Brexit: ignore Home Office advice not to seek advice

NOW THAT Article 50 has been triggered, what should our many colleagues from other EU (or EEA) countries expect?

Pro-EU rally in London, March 2017

A "No bargaining chips" placard (at left), referring to uncertainty over the status of EU nationals in the UK post-Brexit, at a pro-EU rally in London in March - days before Article 50 was triggered.

The UK government's new Immigration (European Economic Area) Regulations 2016 in theory give it the power to remove EU nationals in certain circumstances. Any such removals - particularly mass removals - would be practically near impossible. Theresa May has since admitted that freedom of movement is likely to continue "in some form" for a while post-Brexit.

The Home Office has issued advice that EU nationals "do not need to do anything as a result of Article 50 being triggered". However, this is apparently not to be trusted, and appears to be a ploy to avoid having to deal with the considerable paperwork of tens of thousands of EU nationals applying for Permanent Residence (PR). Immigration lawyers advise that "other EU" nationals disregard Home Office advice and take any steps that they can to ensure they can't possibly be booted out come spring 2019. These include, if you're not an employee, registering as a job seeker, registering as self-employed and getting a Unique Tax Reference number from HMRC if you haven't already, and so on. Seek legal advice, say lawyers.
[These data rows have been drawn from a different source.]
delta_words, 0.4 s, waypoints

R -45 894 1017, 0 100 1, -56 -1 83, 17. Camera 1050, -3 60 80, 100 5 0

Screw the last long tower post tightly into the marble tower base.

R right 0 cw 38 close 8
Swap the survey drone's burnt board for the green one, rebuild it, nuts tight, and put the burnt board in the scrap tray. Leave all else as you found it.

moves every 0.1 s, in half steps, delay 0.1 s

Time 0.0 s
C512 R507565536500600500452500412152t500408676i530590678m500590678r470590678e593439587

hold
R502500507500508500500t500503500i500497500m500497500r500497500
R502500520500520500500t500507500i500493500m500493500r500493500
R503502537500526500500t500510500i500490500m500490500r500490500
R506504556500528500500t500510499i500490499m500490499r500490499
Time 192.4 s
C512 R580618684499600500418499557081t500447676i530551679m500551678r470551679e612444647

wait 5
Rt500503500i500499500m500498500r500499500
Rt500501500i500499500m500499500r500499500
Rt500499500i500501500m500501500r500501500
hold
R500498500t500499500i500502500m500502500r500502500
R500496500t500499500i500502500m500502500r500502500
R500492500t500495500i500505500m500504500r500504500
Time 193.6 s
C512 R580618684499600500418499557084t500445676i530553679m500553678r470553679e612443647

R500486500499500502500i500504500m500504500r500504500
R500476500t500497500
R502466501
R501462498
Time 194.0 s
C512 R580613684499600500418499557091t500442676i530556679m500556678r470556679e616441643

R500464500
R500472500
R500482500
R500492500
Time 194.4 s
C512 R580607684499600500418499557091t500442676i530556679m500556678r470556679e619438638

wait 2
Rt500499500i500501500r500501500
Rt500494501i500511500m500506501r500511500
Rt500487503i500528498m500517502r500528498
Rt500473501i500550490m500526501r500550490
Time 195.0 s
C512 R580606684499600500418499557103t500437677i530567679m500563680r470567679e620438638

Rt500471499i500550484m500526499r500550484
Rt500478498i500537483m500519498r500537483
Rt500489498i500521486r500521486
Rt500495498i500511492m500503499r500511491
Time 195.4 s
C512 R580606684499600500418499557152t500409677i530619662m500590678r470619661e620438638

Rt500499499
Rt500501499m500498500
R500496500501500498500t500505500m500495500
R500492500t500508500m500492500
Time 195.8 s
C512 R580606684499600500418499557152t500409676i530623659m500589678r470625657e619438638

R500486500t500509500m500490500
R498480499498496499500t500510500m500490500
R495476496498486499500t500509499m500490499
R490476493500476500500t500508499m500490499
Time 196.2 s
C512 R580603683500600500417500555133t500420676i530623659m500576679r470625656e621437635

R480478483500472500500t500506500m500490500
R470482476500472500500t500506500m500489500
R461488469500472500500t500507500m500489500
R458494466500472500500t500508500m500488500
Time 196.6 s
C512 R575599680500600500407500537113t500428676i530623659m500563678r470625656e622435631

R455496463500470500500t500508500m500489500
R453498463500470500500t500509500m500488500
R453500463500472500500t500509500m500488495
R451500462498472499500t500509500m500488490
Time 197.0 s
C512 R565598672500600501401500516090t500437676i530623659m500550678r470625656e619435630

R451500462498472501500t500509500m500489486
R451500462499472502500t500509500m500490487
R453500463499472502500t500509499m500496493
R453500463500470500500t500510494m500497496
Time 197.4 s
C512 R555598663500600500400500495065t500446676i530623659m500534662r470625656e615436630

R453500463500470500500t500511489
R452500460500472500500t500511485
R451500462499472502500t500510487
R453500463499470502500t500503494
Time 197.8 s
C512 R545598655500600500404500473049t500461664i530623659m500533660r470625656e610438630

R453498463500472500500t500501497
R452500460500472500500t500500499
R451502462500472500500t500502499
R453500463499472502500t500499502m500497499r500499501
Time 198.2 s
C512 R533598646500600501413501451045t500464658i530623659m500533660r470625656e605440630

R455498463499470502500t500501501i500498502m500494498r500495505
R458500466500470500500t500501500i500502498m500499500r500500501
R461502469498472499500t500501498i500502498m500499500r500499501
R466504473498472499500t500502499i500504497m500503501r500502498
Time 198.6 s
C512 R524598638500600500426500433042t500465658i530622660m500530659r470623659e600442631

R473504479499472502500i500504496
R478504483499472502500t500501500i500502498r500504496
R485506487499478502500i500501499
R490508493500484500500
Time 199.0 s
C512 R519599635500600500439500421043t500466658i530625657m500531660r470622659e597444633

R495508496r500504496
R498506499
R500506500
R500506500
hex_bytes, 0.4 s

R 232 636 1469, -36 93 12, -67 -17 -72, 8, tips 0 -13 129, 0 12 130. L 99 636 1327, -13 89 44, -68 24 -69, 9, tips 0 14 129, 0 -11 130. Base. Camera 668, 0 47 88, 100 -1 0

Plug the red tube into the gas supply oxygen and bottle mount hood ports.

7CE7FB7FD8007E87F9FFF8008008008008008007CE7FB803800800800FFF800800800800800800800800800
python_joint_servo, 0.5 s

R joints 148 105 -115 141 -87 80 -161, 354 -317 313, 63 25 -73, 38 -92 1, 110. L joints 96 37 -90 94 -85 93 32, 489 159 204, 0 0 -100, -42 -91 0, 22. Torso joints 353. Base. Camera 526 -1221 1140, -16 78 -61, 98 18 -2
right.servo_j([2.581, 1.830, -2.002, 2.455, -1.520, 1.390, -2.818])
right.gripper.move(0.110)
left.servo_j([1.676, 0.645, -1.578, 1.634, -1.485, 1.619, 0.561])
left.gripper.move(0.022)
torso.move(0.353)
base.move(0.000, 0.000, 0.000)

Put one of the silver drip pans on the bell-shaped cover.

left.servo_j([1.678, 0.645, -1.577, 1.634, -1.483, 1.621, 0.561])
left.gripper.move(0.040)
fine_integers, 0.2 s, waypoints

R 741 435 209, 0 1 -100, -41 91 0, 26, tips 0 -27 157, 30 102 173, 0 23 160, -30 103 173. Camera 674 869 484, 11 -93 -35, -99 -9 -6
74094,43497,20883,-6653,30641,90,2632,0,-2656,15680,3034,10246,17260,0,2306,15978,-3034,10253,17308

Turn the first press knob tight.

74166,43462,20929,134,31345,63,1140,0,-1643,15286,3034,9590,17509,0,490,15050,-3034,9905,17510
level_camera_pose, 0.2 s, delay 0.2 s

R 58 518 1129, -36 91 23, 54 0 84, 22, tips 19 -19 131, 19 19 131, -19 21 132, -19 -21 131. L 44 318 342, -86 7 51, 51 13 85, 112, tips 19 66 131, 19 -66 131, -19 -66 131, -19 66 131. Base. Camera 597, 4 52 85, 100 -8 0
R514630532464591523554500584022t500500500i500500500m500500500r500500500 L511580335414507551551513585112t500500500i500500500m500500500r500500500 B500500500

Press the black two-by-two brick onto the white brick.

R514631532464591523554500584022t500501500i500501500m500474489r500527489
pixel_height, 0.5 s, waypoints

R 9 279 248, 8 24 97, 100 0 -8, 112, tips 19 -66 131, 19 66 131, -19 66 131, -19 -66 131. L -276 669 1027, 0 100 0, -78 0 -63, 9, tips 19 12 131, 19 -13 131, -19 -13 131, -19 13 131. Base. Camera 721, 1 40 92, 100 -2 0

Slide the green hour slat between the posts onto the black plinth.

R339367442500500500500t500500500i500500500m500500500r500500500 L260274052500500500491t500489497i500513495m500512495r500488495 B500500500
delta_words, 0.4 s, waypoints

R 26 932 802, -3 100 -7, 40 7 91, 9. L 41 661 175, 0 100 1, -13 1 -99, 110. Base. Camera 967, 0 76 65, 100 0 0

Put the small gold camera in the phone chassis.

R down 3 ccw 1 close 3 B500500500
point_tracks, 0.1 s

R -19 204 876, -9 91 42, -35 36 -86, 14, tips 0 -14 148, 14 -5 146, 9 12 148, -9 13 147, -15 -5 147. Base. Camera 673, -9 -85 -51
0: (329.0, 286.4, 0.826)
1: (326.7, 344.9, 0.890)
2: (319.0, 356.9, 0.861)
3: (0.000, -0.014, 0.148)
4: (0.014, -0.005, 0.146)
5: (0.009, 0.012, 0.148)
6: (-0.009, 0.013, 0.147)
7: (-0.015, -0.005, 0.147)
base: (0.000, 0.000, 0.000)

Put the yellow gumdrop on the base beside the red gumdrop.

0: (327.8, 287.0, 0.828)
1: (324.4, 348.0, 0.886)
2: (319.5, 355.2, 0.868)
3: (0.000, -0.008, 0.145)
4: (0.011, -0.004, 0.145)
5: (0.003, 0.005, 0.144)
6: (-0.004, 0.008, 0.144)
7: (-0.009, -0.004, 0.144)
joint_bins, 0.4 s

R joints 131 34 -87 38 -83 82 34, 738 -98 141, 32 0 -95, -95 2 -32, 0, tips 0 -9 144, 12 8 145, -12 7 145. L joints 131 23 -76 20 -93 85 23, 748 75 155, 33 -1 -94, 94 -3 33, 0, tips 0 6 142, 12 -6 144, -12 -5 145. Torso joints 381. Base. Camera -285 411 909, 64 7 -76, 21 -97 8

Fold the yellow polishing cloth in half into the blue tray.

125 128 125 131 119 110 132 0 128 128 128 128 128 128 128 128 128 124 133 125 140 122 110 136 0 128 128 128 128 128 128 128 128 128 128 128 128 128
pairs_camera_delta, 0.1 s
The European Council's recent draft negotiating guidelines have made it clear the rights of EU nationals to remain in the UK, as well as the status of UK nationals in what's left of the EU, are a "top priority" in negotiations, "crucial" to the deal.

The EU is demanding that EU nationals who've been in the UK for five years must have the right to reside here for life, even if they are economically inactive (carers, for example). This appears to include any of their future partners joining them, for life. Negotiations between the EU and the UK are currently not going terribly well.

The Council's draft guidelines also demand a "simple and smooth application procedure" for EU citizens to get Permanent Residence, a pointed reference to the current 82-page application form, described by one MEP as "a bureaucratic wall": see for more on residence.

Meanwhile, the European Parliament, which has a final veto over the EU-UK exit deal, indicates that one issue over which it plans to exercise its veto is the rights of EU nationals in the UK. Watch this space.